Du-par’s Bringing Famous West Coast Brand East

 

Du-par’s, the Los Angeles-based 24-hour diner, is combining with Hamburger Hamlet (10400 Old Georgetown Rd.) to bring its fresh-cooked breakfast menu to Bethesda.

BethesdaNow.com sat down with Du-par’s owner W.W. “Biff” Naylor, the California restaurateur and former chairman of the National Restaurant Association, at the Georgetown Square spot where preparations are underway for a Saturday morning opening.

Naylor’s father Tiny Naylor moved to central California from Iowa in 1926 and started Tiny’s Waffle Shops. After World War II, he moved to Southern California and started Tiny Naylor’s and Biff’s, which grew into 40 locations in Los Angeles and Orange County.

Naylor started working for his father when he was 15, then later took over the company and sold it thinking he would retire from the business.

In 2004, he was persuaded to get back in the business by buying Du-par’s, known for its hot cakes and pies.

“People say, ‘Oh, your food is so different.’ I say, ‘No, it’s the same way it was in the 1930′s and 40′s.’ We still make our own pies.
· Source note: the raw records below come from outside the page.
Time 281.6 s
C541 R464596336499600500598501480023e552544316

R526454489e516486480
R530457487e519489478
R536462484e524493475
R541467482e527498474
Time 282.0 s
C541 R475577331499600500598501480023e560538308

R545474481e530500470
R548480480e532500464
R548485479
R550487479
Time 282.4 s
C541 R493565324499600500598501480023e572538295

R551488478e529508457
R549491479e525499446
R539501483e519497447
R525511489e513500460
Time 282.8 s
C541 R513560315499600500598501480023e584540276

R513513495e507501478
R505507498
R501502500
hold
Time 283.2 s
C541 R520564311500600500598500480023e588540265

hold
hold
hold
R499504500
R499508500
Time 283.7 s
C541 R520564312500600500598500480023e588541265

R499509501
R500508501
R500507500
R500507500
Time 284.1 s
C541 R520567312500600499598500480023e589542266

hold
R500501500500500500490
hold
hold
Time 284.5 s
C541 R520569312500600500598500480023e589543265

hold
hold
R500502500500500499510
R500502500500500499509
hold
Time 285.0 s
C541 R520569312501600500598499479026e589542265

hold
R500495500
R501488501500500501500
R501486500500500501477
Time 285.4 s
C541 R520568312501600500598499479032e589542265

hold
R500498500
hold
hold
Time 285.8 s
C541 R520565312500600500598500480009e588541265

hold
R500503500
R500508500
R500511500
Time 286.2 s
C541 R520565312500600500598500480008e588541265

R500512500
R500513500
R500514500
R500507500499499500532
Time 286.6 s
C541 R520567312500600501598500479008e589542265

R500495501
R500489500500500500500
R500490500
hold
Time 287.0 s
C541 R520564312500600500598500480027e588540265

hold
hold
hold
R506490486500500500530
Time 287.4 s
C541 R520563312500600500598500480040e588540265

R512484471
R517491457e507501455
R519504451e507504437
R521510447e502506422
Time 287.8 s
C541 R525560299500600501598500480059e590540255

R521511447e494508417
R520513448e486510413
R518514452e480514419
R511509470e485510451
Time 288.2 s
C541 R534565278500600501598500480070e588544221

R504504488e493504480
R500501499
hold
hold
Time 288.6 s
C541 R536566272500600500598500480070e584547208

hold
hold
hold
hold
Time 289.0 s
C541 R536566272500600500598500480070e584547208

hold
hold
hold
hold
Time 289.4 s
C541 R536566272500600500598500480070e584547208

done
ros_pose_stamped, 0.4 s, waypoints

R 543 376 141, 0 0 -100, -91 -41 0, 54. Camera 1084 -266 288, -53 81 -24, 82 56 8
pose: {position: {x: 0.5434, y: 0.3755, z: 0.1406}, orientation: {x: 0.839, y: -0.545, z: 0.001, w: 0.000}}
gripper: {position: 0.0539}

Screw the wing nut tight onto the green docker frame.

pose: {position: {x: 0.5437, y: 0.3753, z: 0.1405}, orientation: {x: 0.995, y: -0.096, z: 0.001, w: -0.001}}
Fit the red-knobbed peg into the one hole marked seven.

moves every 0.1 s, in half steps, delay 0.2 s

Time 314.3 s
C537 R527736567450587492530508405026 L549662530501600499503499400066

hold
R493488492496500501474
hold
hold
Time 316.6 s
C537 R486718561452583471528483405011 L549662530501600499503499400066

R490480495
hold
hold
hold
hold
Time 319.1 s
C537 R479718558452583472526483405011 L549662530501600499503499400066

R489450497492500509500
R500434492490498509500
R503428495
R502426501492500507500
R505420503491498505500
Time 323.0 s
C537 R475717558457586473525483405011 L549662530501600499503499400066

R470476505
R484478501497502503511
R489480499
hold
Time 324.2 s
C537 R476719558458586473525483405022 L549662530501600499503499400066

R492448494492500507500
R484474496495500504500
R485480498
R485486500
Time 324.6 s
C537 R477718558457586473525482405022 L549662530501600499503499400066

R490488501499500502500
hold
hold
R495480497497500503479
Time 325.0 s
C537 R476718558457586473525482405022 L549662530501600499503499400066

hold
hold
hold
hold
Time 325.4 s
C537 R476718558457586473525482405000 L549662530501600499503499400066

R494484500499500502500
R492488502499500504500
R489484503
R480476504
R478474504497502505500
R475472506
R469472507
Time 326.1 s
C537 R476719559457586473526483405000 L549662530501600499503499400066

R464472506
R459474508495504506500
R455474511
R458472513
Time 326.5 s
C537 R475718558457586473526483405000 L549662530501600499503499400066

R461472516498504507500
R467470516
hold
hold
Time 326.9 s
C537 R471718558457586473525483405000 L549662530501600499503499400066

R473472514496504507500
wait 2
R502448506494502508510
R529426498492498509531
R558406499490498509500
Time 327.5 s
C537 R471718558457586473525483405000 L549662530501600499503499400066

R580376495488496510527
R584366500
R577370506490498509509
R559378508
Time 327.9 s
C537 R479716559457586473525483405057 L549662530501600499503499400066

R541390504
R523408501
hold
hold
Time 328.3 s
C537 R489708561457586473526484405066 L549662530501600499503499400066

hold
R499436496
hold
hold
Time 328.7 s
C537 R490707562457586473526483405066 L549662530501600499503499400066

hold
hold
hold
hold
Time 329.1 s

We still make our own pastries, our own soups and stews and gravys and everything from scratch. It’s really old-style, old-fashioned.’ We don’t have much of a freezer, just ice cream and french fries,” Naylor said. “It is the most difficult restaurant there is to run because it’s breakfast, lunch and dinner 24 hours a day and we make everything fresh all day.

“So we know nobody wants to work that hard anymore. But we do,” Naylor said. “We like what we do and I tell the guys, ‘If it was easy, everyone would be doing it.’”

Esquire Magazine at one point rated Du-par’s pancakes the best in the country. The secret, Naylor says, is the flour, which comes exclusively from a west coast distributor.

The new Du-par’s Hamburger Hamlet won’t get its first full batch of hot cake flour until next week, so Naylor had the distributor air freight a couple of bags in for tomorrow’s opening.

The new menu retain much of Hamburger Hamlet’s old menu, just with Du-par’s breakfast selections added on. It’ll be the second 24-hour restaurant in Bethesda. Tastee Diner (7731 Woodmont Ave.) in Woodmont Triangle is the other and Naylor hopes to build the same sort of following.

“We’re west coast-based but we know the market,” said Naylor, who went to Penn State and spent some time in the D.C. area with his duties for the restaurant association. “I’m not worried about the occasional snow storm.”